Gezicht op de noordelijke hoek van de façade van Hotel Merghelynck in Ieper, België before 1894
Dimensions: height 214 mm, width 271 mm
Copyright: Rijks Museum: Open Domain
Curator: This photographic print by Hector Heylbroeck, dating from before 1894, presents a view of the northern facade of Hotel Merghelynck in Ieper, Belgium. What strikes you initially? Editor: The sheer rigidity, I suppose. All those precisely ordered windows, marching along. The building seems almost suffocatingly structured; an iron grip of rationalism captured in silver and paper. Curator: It certainly exudes a Neoclassical formality. Beyond the aesthetic, it speaks to the rise of industrial precision and the commodification of space in late 19th-century urban life. Consider the glass used for all of those matching window panes! Editor: Yes, the very manufacture of those standardized architectural elements required shifts in industrial production. Heylbroeck’s photograph itself is a product of that era's burgeoning material culture. Curator: Precisely. It also hints at the city's self-image, perhaps reflecting civic pride in the ordered beauty, despite social stratification hinted at in the streetscape. Editor: Or masking those fractures with a carefully composed surface, which photography does so well. Heylbroeck shows us the stones and glass of the Hotel Merghelynck as if he intends to put them up for display. I want to think of the human labor that went into crafting this edifice and sustaining it through time.
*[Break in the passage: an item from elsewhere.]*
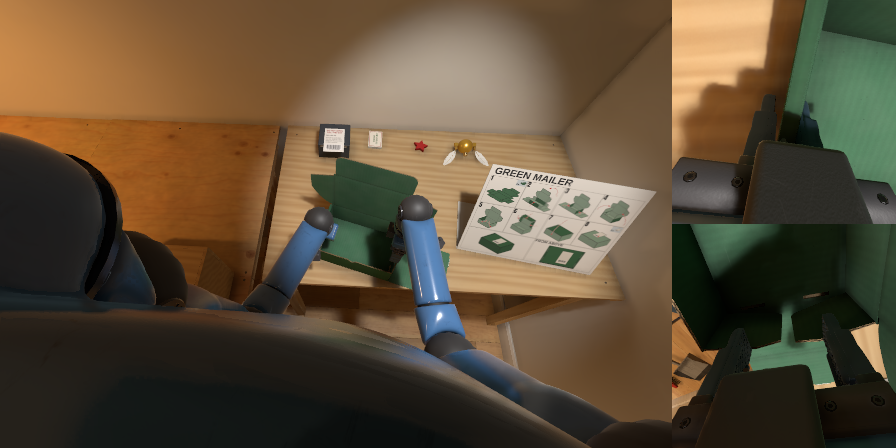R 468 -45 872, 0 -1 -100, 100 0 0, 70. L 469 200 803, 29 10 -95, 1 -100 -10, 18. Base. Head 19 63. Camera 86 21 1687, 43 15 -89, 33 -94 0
Curator: And, perhaps, obscuring it too. Heylbroeck's choices reflect a particular worldview, freezing a moment in time and solidifying the building's presence through this print, imbuing it with layers of meaning related to power and history. Editor: And even decay! Look closely; it feels the artist tried, though in vain, to obscure a sense of fading; an illusion to give some life to it! The materials used by the architecture stand up for decades but their arrangement has turned cold and even tragic. Curator: A chilling note to end on! The artwork reveals how the past, even when seemingly frozen, constantly shifts our present. Editor: Indeed, it is a moment of considering urban life and materials intersecting in a particular, bygone space.